Effective types of union members

T

Tim Rentsch

Francis Moreau said:
Tim Rentsch said:
[...]
I don't think is can be so simple. What about:

u.b = 1.23;
int *ip = &u.a;
int i = *ip;

Is the access via *ip valid under strict aliasing rules? This is the
example in the gcc man page that is declared invalid, yet it seems to me
your requirements: "the lvalue is of type int, and the effective is also
of type int".

Do you mean under effective type rules, or under strict aliasing
rules? As far as I know 'strict aliasing' is defined by GNU/FSF
as part of gcc, and is more restrictive than the effective type
rules of C99 -- in other words, under 'strict aliasing' rules some
programs that are defined under the ISO standard would behave
other than as the ISO standard requires.

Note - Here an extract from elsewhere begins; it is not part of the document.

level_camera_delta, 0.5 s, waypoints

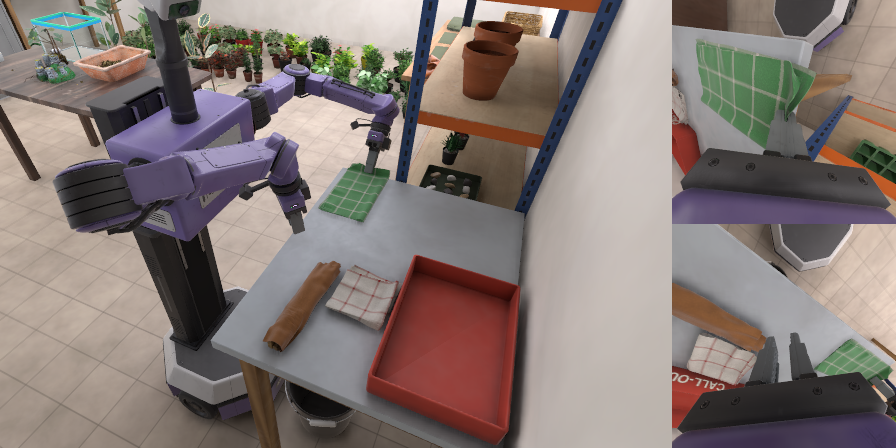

So it's important
to know which one you are asking about.

Ok so it looks like we agree that the example given by GCC's man page
which is the same as the above one _is_ defined by the standard as a
valid alias case.

However it looks like the Standard doesn't handle the union special case
correctly when it comes to aliasing, since unions remove all
optimisations based on type:

union u { int a; double b; };

/* at that point int can alias double */
int *i;
double *d;

void foo(int *pi, double *pd) { ... }

int main (void)
{
union u u;
i = &u.a;
d = &u.b;
foo(i, d);
}

So 'strict aliasing' seems the correct thing to do.

Two comments:

1. In the context of discussing standard C, I
think it's better not to use the term "strict
aliasing" since it does not have a well-defined
meaning (not counting the meaning that "it's
whatever gcc takes it to mean").

2. The question you bring up is one where the
Standard itself is unclear. There are at least
four different questions, namely, (a) What
does the Standard actually say about this?;
(b) What do people generally take it to mean?;
(c) What did the members of WG14 intend the
Standard to require in this case (and that
is probably different for different members)?;
and (d) What semantics are most in keeping
with how the Standard describes the language
otherwise? As far as I know none of these
questions has a clear answer, so when you
ask about what is "the correct thing to do",
all I can say is it's not clear, even though
I don't know which question you are trying
to answer.

By the way, your example doesn't say whether
the complete union type is visible at the
point where the function foo() is defined,
and this will make a difference, at least in
some cases, in what behavior people expect for
this example.
 
J

Johannes Schaub (litb)

Ben said:
It's purpose is to explain the behaviour of accesses that *are*
permitted. There is no doubt at all that u.a is allowed after setting
u.b so the meaning needs to be explained.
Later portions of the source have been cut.